So far, I have been focusing on assembling code quickly so that I can have a working prototype. This has left the code in a somewhat messy state. Structs and impl's aren't in a consistent order. Vestigial glue code is still being used in some places. Many unnecessary warnings have not been fixed.

I intend to go through the code and do a cleanup pass, at some point as I approach an MVP.

It may be convenient for this to wait on more API stabilization.

Properly deal with the #[derive] bounds issue

Because of rust-lang/rust#26925, Basics currently requires a bunch of unnecessary supertraits, just to make it possible to use #[derive] in situations where you should normally be able to use it. Eventually, we should have a better approach. Possible solutions:

Implement the traits manually. Probably a bad idea.
Solve the problem in the Rust compiler. This is likely too difficult for me to do myself, especially because of the backwards-compatibility issues, as discussed in the issue.
Use rust-derivative to derive with custom bounds.
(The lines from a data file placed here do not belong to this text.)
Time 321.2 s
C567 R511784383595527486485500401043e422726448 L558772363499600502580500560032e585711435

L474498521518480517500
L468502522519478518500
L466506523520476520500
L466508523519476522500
A decent compromise, except that rust-derivative doesn't support PartialOrd, Ord, Serialize, or Deserialize. The first two are planned (mcarton/rust-derivative#3), but it's not clear what the schedule is. I might someday consider submitting pull requests to rust-derivative (and/or serde?), if no one else resolves it first.

Collision detection

Eliminate large single-operation costs

One advantage of the TimeSteward is that you will be able to take snapshots (such as for a save file or certain networking things) asynchronously. That is, you will be able to copy all fields incrementally, without stalling the simulation for the user.

This purpose is kind of defeated by the fact that we currently use HashMap to store all the fields. HashMap must synchronously move all current field data when reallocating the table. We should use a map type that can resize incrementally.

When deciding what data structure to use, we should also consider how it might enable other potential long-term goals, like persistence or concurrency.

Automated testing of TimeSteward internals

Our main tool for testing TimeSteward behavior should be cross verified time stewards. If two time stewards receive the same valid input and give different results, there is an internal error. However, this testing should be cautious not to give false-positives when the caller gives invalid input.

I began implementing something like this, but ran into trouble with Rust polymorphism limitations. In the short term, working around them may require a whole pile of macros.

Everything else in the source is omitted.